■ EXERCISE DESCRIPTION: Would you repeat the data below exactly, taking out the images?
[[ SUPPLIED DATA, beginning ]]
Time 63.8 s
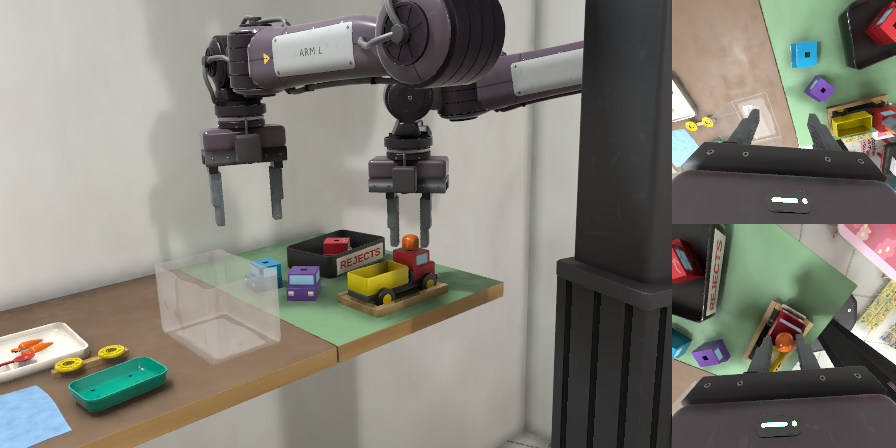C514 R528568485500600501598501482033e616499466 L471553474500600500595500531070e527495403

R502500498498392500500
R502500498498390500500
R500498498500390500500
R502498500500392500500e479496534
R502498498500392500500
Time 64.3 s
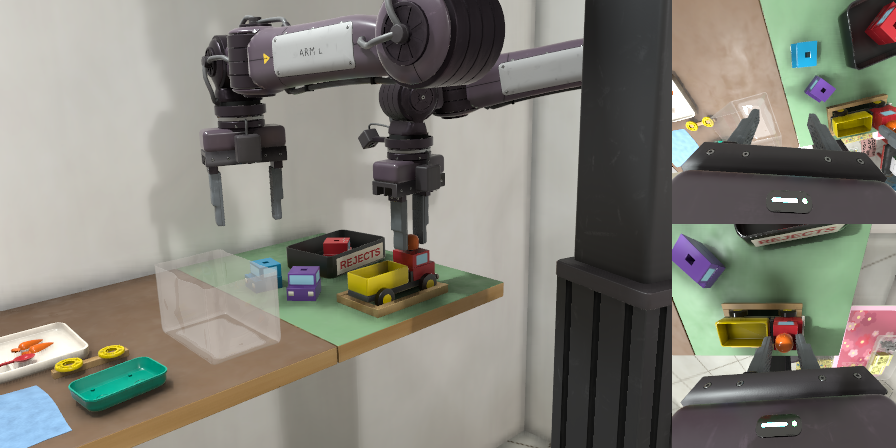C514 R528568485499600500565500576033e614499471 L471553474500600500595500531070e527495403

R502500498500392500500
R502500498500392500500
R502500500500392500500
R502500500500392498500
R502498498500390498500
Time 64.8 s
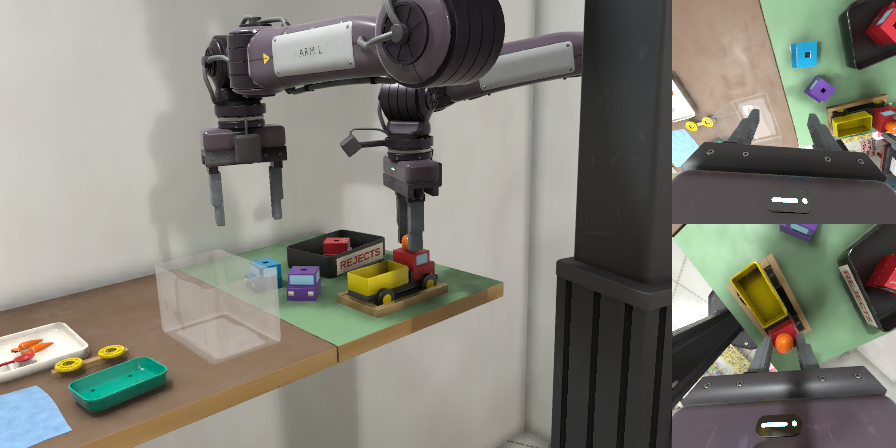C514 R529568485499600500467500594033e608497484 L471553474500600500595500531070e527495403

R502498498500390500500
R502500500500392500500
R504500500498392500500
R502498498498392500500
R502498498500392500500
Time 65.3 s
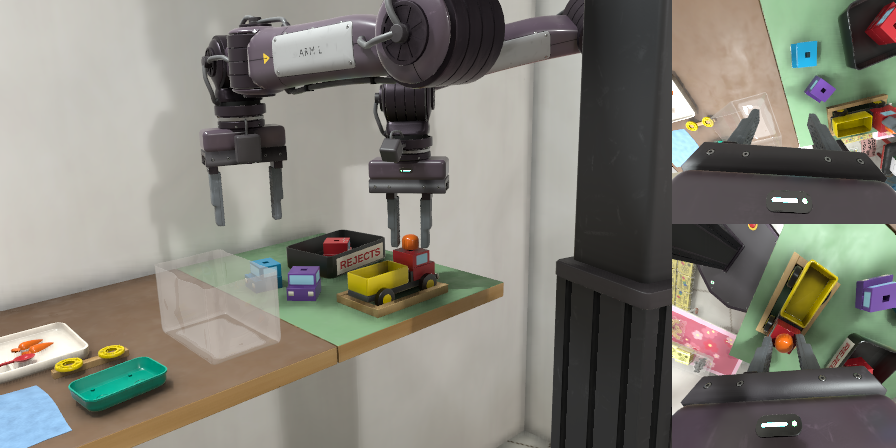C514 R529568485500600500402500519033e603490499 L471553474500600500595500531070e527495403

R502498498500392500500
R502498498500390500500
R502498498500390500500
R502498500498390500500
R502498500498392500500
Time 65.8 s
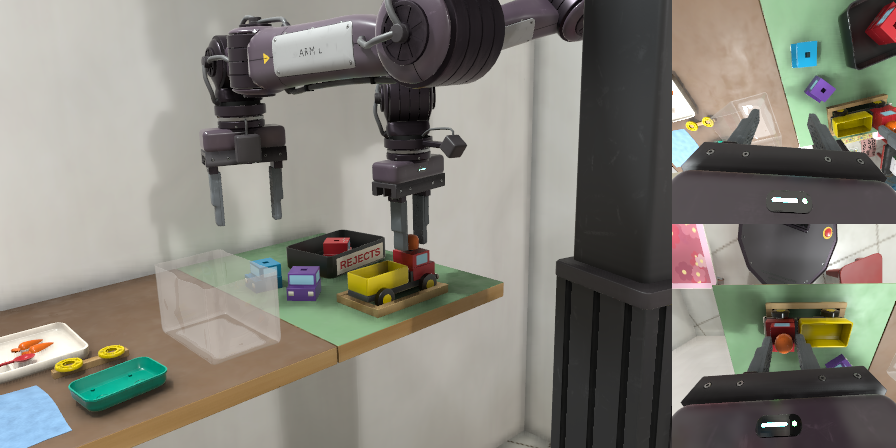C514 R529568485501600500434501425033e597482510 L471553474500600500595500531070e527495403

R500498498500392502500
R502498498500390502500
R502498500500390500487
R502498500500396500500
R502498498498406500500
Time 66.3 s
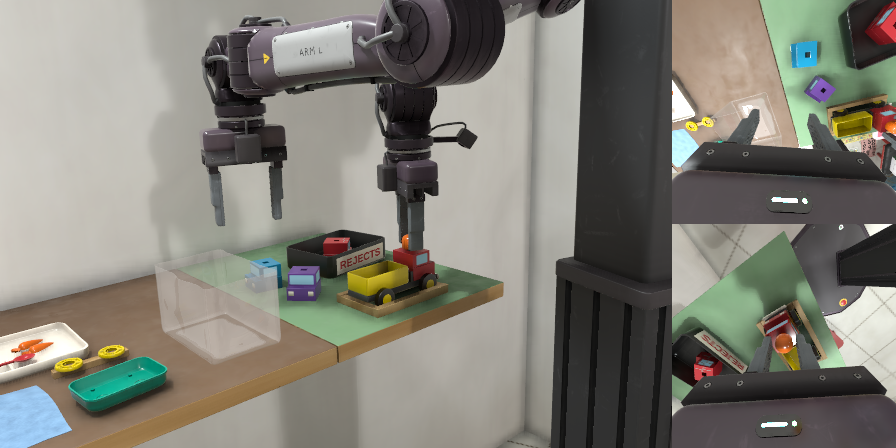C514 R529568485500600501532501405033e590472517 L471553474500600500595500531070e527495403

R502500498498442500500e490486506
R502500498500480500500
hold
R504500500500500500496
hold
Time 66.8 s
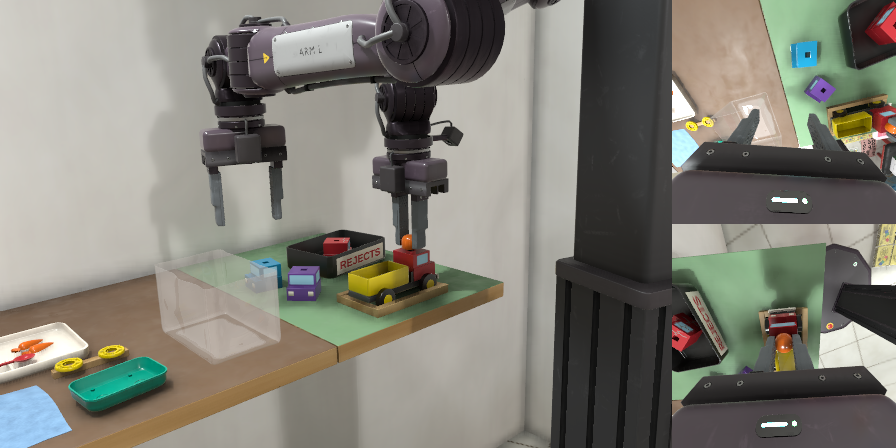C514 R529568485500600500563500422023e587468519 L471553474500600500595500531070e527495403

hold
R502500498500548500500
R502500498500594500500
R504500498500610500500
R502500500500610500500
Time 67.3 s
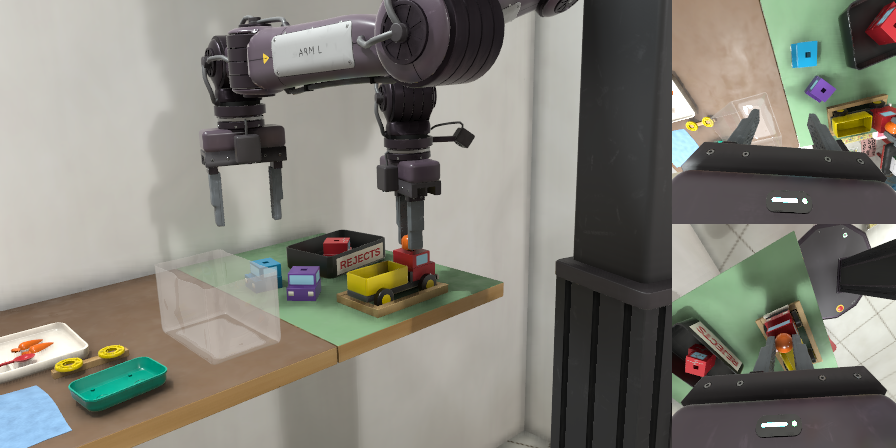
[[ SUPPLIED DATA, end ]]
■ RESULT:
Time 63.8 s
C514 R528568485500600501598501482033e616499466 L471553474500600500595500531070e527495403

R502500498498392500500
R502500498498390500500
R500498498500390500500
R502498500500392500500e479496534
R502498498500392500500
Time 64.3 s
C514 R528568485499600500565500576033e614499471 L471553474500600500595500531070e527495403

R502500498500392500500
R502500498500392500500
R502500500500392500500
R502500500500392498500
R502498498500390498500
Time 64.8 s
C514 R529568485499600500467500594033e608497484 L471553474500600500595500531070e527495403

R502498498500390500500
R502500500500392500500
R504500500498392500500
R502498498498392500500
R502498498500392500500
Time 65.3 s
C514 R529568485500600500402500519033e603490499 L471553474500600500595500531070e527495403

R502498498500392500500
R502498498500390500500
R502498498500390500500
R502498500498390500500
R502498500498392500500
Time 65.8 s
C514 R529568485501600500434501425033e597482510 L471553474500600500595500531070e527495403

R500498498500392502500
R502498498500390502500
R502498500500390500487
R502498500500396500500
R502498498498406500500
Time 66.3 s
C514 R529568485500600501532501405033e590472517 L471553474500600500595500531070e527495403

R502500498498442500500e490486506
R502500498500480500500
hold
R504500500500500500496
hold
Time 66.8 s
C514 R529568485500600500563500422023e587468519 L471553474500600500595500531070e527495403

hold
R502500498500548500500
R502500498500594500500
R504500498500610500500
R502500500500610500500
Time 67.3 s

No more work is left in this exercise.